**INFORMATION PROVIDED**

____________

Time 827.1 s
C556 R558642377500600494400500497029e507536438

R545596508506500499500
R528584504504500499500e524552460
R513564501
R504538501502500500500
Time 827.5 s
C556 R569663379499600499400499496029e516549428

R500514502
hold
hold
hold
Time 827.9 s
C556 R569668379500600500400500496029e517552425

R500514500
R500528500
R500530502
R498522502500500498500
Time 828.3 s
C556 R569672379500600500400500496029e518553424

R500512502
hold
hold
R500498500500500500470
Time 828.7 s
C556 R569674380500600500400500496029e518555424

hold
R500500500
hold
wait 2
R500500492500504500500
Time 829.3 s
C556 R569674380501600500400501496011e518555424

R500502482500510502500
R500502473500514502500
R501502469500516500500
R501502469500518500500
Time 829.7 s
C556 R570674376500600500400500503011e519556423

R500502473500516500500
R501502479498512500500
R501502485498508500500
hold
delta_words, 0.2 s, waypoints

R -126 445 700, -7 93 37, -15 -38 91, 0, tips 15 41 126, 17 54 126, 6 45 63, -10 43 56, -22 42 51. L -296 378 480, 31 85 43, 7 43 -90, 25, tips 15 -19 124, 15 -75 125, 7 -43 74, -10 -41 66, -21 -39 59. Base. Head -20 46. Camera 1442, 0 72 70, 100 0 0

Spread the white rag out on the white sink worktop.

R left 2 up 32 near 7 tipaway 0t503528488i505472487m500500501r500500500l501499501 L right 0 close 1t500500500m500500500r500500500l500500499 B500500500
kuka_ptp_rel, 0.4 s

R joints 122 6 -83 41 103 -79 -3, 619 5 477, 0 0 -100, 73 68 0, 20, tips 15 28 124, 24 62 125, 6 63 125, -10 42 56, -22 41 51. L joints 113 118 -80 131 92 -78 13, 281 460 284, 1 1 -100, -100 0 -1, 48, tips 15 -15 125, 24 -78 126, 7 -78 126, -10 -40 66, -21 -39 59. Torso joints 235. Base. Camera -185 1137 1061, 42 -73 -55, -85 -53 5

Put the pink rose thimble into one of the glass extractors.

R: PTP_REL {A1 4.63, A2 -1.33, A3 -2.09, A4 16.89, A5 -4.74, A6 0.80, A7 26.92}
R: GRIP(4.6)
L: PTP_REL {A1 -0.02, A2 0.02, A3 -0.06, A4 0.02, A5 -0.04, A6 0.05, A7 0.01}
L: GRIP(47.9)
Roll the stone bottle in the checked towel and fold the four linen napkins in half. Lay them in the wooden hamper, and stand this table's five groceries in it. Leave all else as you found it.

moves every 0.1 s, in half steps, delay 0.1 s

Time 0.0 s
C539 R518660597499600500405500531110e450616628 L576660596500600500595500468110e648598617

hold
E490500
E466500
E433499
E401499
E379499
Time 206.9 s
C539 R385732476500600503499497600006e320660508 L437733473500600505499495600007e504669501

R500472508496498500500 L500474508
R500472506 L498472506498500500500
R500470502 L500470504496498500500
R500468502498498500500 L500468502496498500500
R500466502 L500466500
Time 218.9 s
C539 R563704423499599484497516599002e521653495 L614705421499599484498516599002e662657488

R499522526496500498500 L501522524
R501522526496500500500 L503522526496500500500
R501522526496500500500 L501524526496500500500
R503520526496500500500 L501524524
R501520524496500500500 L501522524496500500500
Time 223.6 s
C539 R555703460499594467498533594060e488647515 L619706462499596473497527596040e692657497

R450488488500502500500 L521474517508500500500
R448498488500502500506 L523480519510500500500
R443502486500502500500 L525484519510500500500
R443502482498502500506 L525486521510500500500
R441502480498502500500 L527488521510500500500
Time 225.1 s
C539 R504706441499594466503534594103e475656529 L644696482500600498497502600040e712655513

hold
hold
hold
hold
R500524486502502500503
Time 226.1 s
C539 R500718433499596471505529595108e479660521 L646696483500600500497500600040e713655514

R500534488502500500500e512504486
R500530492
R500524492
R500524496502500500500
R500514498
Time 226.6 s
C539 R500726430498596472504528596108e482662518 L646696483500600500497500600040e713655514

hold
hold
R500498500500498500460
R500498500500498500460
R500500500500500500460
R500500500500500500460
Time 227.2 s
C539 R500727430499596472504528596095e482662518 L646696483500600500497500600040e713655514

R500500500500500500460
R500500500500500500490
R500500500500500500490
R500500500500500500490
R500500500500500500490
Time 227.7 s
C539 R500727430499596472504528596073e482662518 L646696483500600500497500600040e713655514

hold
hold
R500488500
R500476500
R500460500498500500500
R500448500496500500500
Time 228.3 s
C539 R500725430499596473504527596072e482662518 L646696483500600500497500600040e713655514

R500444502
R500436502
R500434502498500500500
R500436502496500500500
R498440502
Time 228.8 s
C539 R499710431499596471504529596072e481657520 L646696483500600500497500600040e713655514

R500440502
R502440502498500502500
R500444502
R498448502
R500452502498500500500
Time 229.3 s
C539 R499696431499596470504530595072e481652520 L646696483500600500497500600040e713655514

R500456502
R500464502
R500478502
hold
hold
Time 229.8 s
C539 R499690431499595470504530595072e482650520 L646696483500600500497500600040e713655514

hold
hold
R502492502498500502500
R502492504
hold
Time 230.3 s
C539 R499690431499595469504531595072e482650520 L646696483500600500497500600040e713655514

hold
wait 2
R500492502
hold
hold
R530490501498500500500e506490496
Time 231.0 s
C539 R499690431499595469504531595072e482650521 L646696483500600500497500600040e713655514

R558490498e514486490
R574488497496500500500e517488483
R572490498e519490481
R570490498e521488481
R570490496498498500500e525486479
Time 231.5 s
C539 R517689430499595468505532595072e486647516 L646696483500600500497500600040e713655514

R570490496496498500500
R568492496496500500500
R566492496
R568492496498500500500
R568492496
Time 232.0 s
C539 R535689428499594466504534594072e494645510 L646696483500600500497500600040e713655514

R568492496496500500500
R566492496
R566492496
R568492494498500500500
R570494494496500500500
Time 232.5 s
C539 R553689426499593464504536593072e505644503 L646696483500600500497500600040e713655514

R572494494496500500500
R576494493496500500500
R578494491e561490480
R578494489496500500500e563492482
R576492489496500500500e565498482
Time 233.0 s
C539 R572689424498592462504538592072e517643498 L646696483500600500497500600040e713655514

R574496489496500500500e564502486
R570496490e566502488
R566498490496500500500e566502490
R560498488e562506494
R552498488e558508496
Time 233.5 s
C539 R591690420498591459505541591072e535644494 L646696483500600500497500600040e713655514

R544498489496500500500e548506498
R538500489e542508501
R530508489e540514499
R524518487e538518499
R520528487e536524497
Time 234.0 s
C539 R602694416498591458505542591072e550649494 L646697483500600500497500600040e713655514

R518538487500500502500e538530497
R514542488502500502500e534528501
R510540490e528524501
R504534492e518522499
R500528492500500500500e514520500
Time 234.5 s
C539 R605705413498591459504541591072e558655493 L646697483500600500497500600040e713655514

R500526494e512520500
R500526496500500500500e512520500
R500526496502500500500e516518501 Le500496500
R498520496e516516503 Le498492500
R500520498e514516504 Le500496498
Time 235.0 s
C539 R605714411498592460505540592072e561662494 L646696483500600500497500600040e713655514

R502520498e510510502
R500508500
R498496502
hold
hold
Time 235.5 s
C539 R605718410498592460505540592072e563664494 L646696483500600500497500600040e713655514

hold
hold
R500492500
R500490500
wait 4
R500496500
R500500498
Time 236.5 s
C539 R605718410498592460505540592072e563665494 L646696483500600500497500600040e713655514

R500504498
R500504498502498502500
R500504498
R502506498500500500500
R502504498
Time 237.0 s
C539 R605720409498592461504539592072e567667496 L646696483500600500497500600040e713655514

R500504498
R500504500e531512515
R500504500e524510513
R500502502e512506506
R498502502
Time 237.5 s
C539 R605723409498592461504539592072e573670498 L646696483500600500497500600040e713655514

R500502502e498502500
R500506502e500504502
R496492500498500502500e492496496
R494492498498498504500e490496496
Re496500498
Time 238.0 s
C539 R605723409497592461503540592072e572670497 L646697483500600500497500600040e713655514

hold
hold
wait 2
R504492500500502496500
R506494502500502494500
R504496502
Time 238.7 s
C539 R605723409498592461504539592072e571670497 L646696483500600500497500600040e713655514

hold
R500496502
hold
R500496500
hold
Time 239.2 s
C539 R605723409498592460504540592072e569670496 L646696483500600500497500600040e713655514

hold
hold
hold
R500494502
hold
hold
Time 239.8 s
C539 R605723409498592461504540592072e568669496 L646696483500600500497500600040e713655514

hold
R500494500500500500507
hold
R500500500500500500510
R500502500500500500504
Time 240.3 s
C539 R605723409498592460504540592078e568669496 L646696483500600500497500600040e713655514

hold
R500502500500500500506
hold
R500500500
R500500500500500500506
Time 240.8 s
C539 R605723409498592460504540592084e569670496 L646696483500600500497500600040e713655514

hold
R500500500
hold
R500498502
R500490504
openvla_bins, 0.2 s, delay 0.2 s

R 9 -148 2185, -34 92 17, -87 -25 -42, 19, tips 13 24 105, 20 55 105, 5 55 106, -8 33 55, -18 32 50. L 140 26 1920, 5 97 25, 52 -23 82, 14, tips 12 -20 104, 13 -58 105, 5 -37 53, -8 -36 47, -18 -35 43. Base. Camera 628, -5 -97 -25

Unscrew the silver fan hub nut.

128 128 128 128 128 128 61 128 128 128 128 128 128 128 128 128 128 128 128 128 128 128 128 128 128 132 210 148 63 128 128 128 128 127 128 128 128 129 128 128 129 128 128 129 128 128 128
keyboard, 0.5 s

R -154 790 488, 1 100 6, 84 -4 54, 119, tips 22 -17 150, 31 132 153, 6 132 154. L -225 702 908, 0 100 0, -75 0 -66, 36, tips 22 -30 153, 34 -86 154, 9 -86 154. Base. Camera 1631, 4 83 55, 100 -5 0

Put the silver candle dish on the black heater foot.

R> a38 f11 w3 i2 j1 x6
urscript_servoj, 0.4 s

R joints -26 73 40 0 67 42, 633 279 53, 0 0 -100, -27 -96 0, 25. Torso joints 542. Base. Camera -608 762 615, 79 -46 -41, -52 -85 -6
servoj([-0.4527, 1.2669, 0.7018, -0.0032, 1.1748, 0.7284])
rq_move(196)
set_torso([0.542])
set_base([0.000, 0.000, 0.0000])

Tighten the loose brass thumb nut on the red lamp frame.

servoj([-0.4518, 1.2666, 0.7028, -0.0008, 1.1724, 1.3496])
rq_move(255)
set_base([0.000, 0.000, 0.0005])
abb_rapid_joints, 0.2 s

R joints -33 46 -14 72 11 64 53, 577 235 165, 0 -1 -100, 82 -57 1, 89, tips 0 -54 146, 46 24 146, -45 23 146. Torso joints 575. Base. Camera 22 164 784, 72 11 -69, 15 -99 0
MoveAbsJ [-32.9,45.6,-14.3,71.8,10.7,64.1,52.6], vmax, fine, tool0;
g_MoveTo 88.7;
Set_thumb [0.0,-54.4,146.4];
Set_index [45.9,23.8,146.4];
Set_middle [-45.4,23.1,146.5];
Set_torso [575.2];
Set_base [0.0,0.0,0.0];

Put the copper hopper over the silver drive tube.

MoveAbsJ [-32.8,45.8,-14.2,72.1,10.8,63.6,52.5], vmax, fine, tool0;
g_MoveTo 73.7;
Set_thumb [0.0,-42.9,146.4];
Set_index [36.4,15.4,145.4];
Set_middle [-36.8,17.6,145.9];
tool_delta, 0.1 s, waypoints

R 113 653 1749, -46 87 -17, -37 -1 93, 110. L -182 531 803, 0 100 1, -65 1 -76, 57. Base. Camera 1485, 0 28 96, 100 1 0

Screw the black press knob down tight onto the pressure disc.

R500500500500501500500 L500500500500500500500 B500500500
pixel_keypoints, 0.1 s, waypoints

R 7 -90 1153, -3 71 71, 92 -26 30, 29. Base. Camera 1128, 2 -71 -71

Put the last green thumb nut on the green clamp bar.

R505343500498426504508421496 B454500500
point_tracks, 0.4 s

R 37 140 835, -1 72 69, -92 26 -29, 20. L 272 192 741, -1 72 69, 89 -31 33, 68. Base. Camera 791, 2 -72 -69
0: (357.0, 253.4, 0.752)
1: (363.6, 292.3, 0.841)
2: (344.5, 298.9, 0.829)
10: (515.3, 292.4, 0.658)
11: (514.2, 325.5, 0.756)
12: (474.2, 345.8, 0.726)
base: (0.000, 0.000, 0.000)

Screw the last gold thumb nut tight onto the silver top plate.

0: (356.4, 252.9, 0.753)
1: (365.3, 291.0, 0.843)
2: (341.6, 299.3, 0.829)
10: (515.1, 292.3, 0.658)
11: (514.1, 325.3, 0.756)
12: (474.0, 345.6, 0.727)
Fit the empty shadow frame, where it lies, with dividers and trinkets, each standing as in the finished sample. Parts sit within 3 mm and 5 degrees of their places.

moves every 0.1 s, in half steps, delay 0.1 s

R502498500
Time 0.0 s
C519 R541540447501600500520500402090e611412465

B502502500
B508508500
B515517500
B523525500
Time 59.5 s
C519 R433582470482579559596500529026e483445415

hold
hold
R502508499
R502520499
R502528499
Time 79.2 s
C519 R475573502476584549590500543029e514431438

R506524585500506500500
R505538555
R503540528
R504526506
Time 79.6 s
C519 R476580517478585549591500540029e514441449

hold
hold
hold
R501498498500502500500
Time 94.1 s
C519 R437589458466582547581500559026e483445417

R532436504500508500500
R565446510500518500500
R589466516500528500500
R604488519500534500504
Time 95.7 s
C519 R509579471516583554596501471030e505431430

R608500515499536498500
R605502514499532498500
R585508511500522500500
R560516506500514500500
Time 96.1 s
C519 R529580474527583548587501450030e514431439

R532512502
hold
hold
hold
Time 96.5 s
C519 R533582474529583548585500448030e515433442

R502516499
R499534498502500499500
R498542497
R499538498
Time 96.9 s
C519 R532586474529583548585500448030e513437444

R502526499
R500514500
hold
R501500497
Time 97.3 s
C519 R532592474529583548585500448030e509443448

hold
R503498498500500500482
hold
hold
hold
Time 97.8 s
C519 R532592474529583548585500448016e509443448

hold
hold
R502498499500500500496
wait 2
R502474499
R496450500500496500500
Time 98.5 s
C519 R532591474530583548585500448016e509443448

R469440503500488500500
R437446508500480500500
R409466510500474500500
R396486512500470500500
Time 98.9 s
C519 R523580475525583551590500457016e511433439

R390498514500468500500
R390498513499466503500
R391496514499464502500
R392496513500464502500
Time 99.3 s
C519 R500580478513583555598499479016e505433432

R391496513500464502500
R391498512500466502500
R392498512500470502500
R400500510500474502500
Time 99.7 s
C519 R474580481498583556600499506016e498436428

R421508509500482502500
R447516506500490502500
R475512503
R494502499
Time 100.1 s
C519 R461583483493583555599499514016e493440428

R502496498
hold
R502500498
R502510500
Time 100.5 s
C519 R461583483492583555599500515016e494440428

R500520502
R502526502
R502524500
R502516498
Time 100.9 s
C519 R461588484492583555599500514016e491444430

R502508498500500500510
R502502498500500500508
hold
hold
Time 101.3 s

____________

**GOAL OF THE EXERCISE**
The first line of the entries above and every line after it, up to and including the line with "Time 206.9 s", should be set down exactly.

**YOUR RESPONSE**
Time 827.1 s
C556 R558642377500600494400500497029e507536438

R545596508506500499500
R528584504504500499500e524552460
R513564501
R504538501502500500500
Time 827.5 s
C556 R569663379499600499400499496029e516549428

R500514502
hold
hold
hold
Time 827.9 s
C556 R569668379500600500400500496029e517552425

R500514500
R500528500
R500530502
R498522502500500498500
Time 828.3 s
C556 R569672379500600500400500496029e518553424

R500512502
hold
hold
R500498500500500500470
Time 828.7 s
C556 R569674380500600500400500496029e518555424

hold
R500500500
hold
wait 2
R500500492500504500500
Time 829.3 s
C556 R569674380501600500400501496011e518555424

R500502482500510502500
R500502473500514502500
R501502469500516500500
R501502469500518500500
Time 829.7 s
C556 R570674376500600500400500503011e519556423

R500502473500516500500
R501502479498512500500
R501502485498508500500
hold
delta_words, 0.2 s, waypoints

R -126 445 700, -7 93 37, -15 -38 91, 0, tips 15 41 126, 17 54 126, 6 45 63, -10 43 56, -22 42 51. L -296 378 480, 31 85 43, 7 43 -90, 25, tips 15 -19 124, 15 -75 125, 7 -43 74, -10 -41 66, -21 -39 59. Base. Head -20 46. Camera 1442, 0 72 70, 100 0 0

Spread the white rag out on the white sink worktop.

R left 2 up 32 near 7 tipaway 0t503528488i505472487m500500501r500500500l501499501 L right 0 close 1t500500500m500500500r500500500l500500499 B500500500
kuka_ptp_rel, 0.4 s

R joints 122 6 -83 41 103 -79 -3, 619 5 477, 0 0 -100, 73 68 0, 20, tips 15 28 124, 24 62 125, 6 63 125, -10 42 56, -22 41 51. L joints 113 118 -80 131 92 -78 13, 281 460 284, 1 1 -100, -100 0 -1, 48, tips 15 -15 125, 24 -78 126, 7 -78 126, -10 -40 66, -21 -39 59. Torso joints 235. Base. Camera -185 1137 1061, 42 -73 -55, -85 -53 5

Put the pink rose thimble into one of the glass extractors.

R: PTP_REL {A1 4.63, A2 -1.33, A3 -2.09, A4 16.89, A5 -4.74, A6 0.80, A7 26.92}
R: GRIP(4.6)
L: PTP_REL {A1 -0.02, A2 0.02, A3 -0.06, A4 0.02, A5 -0.04, A6 0.05, A7 0.01}
L: GRIP(47.9)
Roll the stone bottle in the checked towel and fold the four linen napkins in half. Lay them in the wooden hamper, and stand this table's five groceries in it. Leave all else as you found it.

moves every 0.1 s, in half steps, delay 0.1 s

Time 0.0 s
C539 R518660597499600500405500531110e450616628 L576660596500600500595500468110e648598617

hold
E490500
E466500
E433499
E401499
E379499
Time 206.9 s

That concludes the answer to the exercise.